6. Switching Tracks (wyd. Wattsalpoag Games).
Gra ta wprawdzie miała w kwietniu swoją premierę, ale jest o pociągach...a takich gier brakuje w naszej dość ekstrawaganckiej kolekcji. Ponadto po udanej akcji na kickstarterze wydawnictwo Wattsalpoag Games
właśnie ją zaprezentuje na targach w Essen. Wprawdzie tematyka przewożenia pociągami tekstyliów i owiec nie jest zbyt innowacyjna, jednak zarządzanie torami, w celu realizowania swoich kontraktów oraz ulepszanie pociągów, sprawiło, że zainteresowałam się tą pozycją. Z całą pewnością spodobały mi się zasłonki, które przygotowano dla graczy imitujące stacje dla pociągów. Mamy tylko nadzieję, że gra będzie dobrze działać na dwie osoby.
7. Nippon (wyd. What's Your Game?).
Tematyka gry, czyli Japonia w erze Meiji wystarczyły, aby przekonać nas, że warto zainteresować się tą pozycją. Po wydawnictwie What's Your Game? spodziewam się wymagającej gry ekonomicznej. W Nippon gracze kontrolują Zaibatsu, czyli wielki koncern przemysłowy w Japonii.
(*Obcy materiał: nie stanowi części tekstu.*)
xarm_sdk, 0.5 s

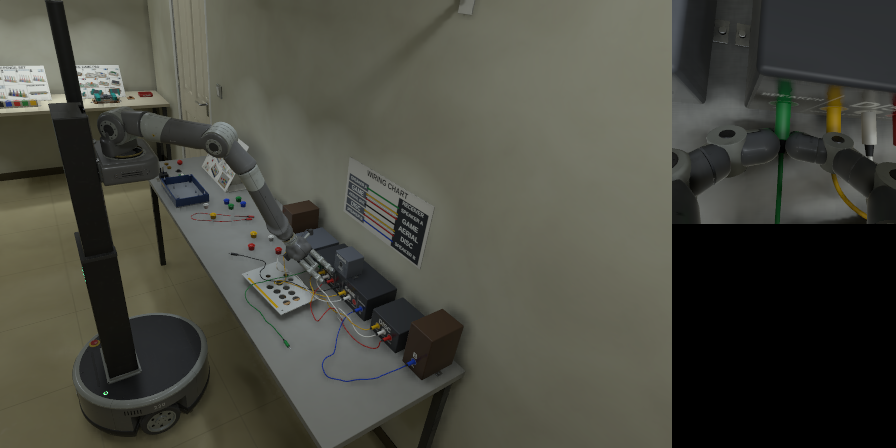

Budując nowe gałęzie przemysłu, wysyłają towary do zagranicznych krajów, rozwijają system transportowy w kraju, budują statki albo trasy kolejowe. Gracz, któremu uda się stworzyć największą potęgę wygrywa grę. Z opisu wynika, że ma to być krótka i wymagająca gra ekonomiczna. Miejmy nadzieję, że uda się ją zrealizować do Essen i będę mogła się ją wkrótce pochwalić.
8. Daxu (wyd. White Goblin Games).
Daxu to krótka gra karciana dla dwojga. Wcielacie się w rolę sklepikarza w małej mieścinie. Staracie się utrzymać na rynku tak, aby nie zaszkodzić innym sklepom. Bycie wrednym dla innych handlowców może okazać się druzgocące dla całego waszego biznesu, gdyż klienci potrafią być nielojalni. W czasie gry zawodnicy będą zbierać zestawy kart (mechanika set collection) w sześciu różnych obszarach. Kluczem jest zachowanie równowagi pomiędzy w różnorodnością sklepów. Czasami zła decyzja może sprawić, że punkty zdobędzie przeciwnik, więc trzeba uważać.
Wszystkie zdjęcia pochodzą z serwisu boardgamegeek.com, bądź ze stron wydawców.